Sunday, March 6, 2011

meditate in a train station

Yesterday I took a class from Jennifer Ellen Mueller at Prana yoga in trolley square slc ut. It was really fun taking a class from JE, she was my first main teacher from whom I learned so much and did my first teacher training with at flow yoga/sonic yoga. Anyways at the end of the class in savasana she mentioned something that I had heard her say many times before (but was something I needed to here in that moment), that she learned to meditate on the subway in NY. In the subway there are people talking, laughing, yelling, alarms going off, phones ringing, trains passing… She compared this to the constant activity that is always going on in the mind, there are always thoughts coming and going, alarms going off…. She also mentioned how it feels to go to the top of a mountain experiencing silence, solitude, and peace. We need have the ability to create that same silence within the hussel and bussel of life.
The idea of being secluded in the mountains, in a cave, in an ashram is very much that of a renunciate like the yogis in ancient traditions who left behind their worldly possessions and the metaphorical train station to live in silence, and solitude to practice pranayama, meditation and asana..

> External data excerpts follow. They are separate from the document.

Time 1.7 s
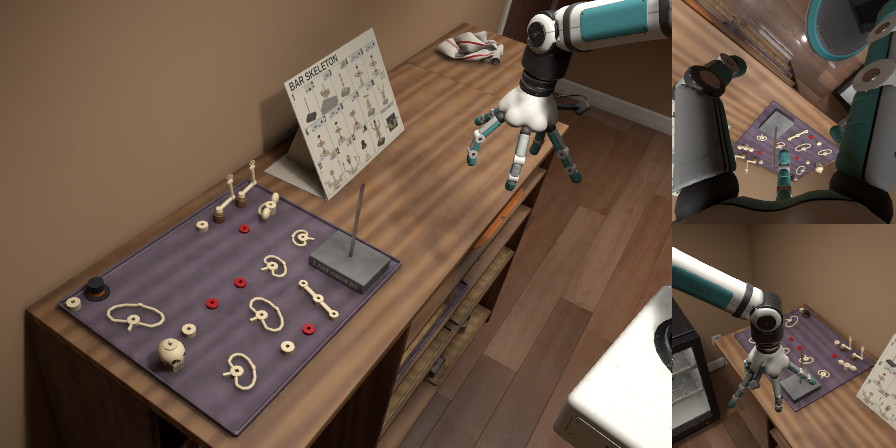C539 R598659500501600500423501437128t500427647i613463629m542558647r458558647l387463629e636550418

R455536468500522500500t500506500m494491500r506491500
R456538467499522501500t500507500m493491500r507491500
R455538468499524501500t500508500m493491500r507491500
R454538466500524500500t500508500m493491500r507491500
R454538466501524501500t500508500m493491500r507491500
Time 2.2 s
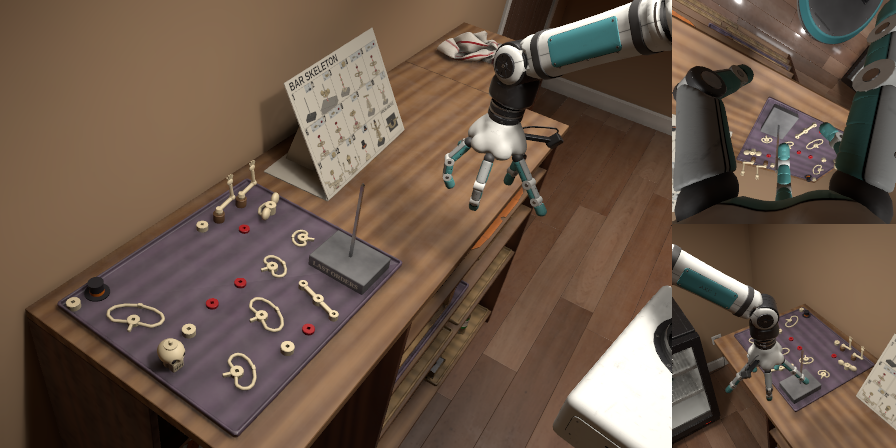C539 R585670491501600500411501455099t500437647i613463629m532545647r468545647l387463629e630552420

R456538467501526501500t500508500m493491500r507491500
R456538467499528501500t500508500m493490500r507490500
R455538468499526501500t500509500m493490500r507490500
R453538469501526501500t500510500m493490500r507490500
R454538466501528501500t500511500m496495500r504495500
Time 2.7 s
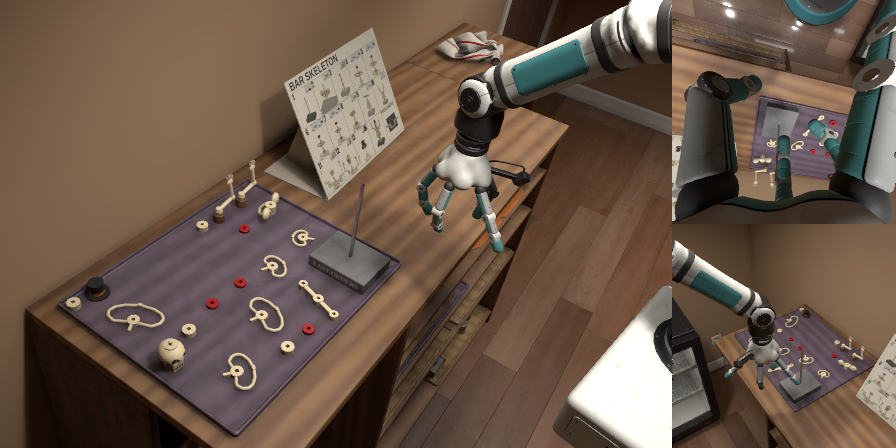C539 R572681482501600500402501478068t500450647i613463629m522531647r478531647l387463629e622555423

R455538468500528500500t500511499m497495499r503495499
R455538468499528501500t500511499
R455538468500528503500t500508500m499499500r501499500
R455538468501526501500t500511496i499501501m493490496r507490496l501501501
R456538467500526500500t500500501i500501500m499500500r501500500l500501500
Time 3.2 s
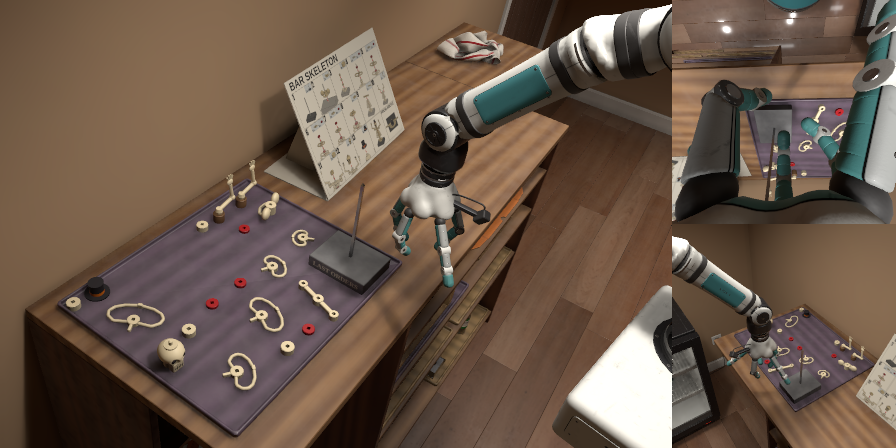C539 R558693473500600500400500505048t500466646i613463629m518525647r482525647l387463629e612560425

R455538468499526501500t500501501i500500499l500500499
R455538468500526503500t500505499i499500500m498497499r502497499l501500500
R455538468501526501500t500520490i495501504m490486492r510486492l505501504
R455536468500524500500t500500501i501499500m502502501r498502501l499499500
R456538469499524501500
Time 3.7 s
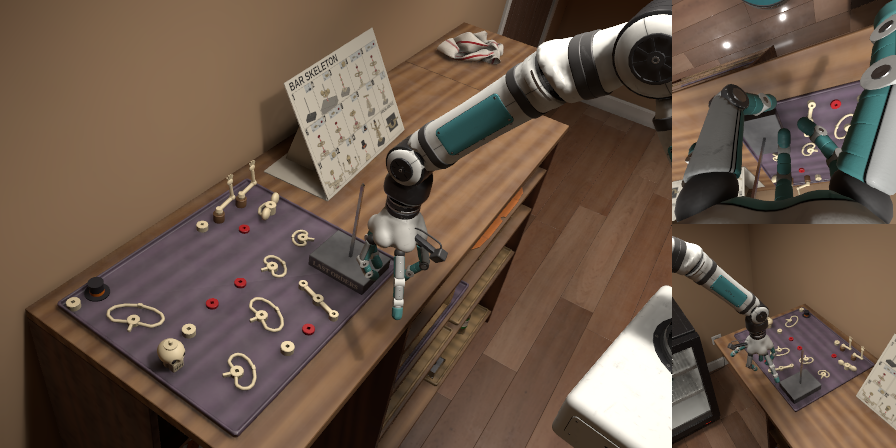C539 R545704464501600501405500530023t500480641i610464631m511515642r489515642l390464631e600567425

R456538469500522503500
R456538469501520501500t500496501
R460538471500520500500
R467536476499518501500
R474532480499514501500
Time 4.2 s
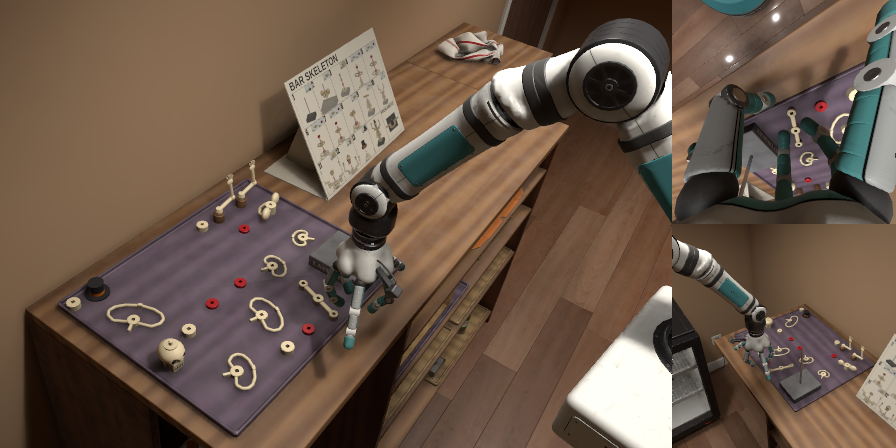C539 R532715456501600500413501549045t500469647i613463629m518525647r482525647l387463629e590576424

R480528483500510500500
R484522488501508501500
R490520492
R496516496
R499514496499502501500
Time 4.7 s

One think I love about tantric yoga is that it is the yoga of house holders who work, have families, pay bills. This is the yoga I try to practice but lately I have been isolating myself like a renunciate. JE reminded me that when we face challenges, and when life seems so overwhelming. That IS the invitation of yoga.

May I view the challenges and chaos in my life as opportunities and invitations to drop into my heart, into the moment, and find peace, clarity and stillness. May I find the eye of the storm the place of stillness in any tornado I find myself in.

"A true yogi may remain dutifully in the world; there he is like butter on water, and not like the easily-diluted milk of unchurned and undisciplined humanity. To fulfill one's earthly responsibilities is indeed the higher path, provided the yogi, maintaining a mental uninvolvement with egotistical desires, plays his part as a willing instrument of God." (Yogananda, Autobigraphy of a yogi,p. 222)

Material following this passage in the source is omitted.